Noise rock expérimental / 2009. 15 ans jour pour jour qu’il avait quitté son job d’ingénieur métallurgiste pour enseigner la boxe dans ce petit club de la banlieue de Providence. Le monde changeait, le Rhode Island changeait mais il restait le même, intransigeant avec les autres, dévoué à sa cause. Les premières années n’avaient pas été faciles : l’absence de revenu, les élèves qui ne se bousculaient pas à la porte et sa femme qui avait fini par partir avec leur gamine de 5 ans sous prétexte qu’il n’était qu’un gosse hargneux qui était prêt à sacrifier sa famille pour assouvir ses aspirations personnelles. « Les inévitables affres de la création d’entreprise, un sacrifice nécessaire » pensait-il alors.
Entre 2003 et 2005, sa pugnacité et ses méthodes d’enseignement lui permirent d’acquérir une certaine réputation qui commença à s’étendre bien au de là des frontières de Providence (« Ride The Skies » et le fabuleux « Hypermagic Mountain »). Il était de plus en plus sollicité et se déplaçait un peu partout sur le continent pour partager son expérience dans d’autres clubs.
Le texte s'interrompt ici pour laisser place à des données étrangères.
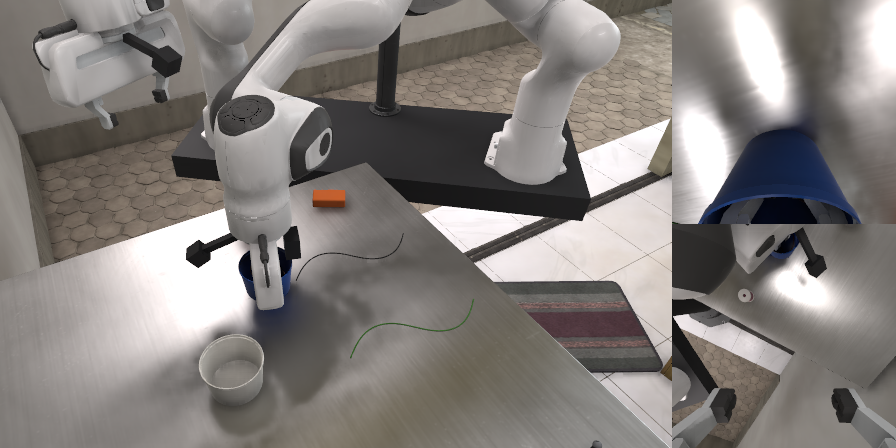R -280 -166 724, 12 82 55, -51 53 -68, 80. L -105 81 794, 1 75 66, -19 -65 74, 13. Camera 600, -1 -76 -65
On parlait de la rage de son crochet du droit, de son uppercut dévastateur, ses cours étaient emplis d’une saine violence qui extirpait chez les élèves le meilleur d’eux même. Quant au ring… le ring… disons que malgré les années, ce n’était définitivement pas le genre d’adversaire qu’on souhaitait rencontrer lors d’une compétition officielle.
C’est en 2009 que le club commença à souffrir de la concurrence qui ne cessait de s’accroître. La boxe était redevenue à la mode et un bon paquet de jeunes, y compris des anciens élèves, se lançait dans le business. Dans ce genre de contexte il aurait du montrer les crocs, rappeler qui était le maître, prouver que son expérience lui conférait toujours un temps d’avance. Mais au lieu de ça, il faisait du surplace (« Sound Guardians »), restait prisonnier des méthodes qu’il avait naguère inventées (« Transmissionary »). Quant aux rares fois, où il essayait de sortir des sentiers battus, de sortir de la routine de la corde à sauter, ses élèves lui faisaient bien comprendre combien il était hors propos (« The Sublime Freak »)
Certes sa force de frappe, consécutive à des années d’entraînement draconien qui ne souffrait pas des intempéries, des saisons ou des baisses de motivation, était restée intacte (« Nation Of Boar », « Funny Farm ») et dévastatrice (« S.O.S »).
Le coach ressassait, il marmonnait la même histoire qu’il était dorénavant le seul à comprendre (« Collosus »). Avait-il vieilli sans s’en rendre compte où était-ce les démons du passé qui lui jouait des tours ? Comme beaucoup d’homme de son âge, il buvait de plus en plus, le whisky irriguait ses veines et lui faisait parfois perdre le fil (« Flooded Chamber »), il se lançait alors dans des monologues sans fin où il était question de Maria et d’Olivia. Personne ne l’écoutait parler dans ces moments là. On attendait juste que ça passe, qu’il finisse de confier à lui-même ses angoisses, et qu’une petite larme glisse en suivant le chemin dessiné par ses rides sur ce visage toujours aux aguets mais marqué par la vie (« Rain on lake I’m swimming in »).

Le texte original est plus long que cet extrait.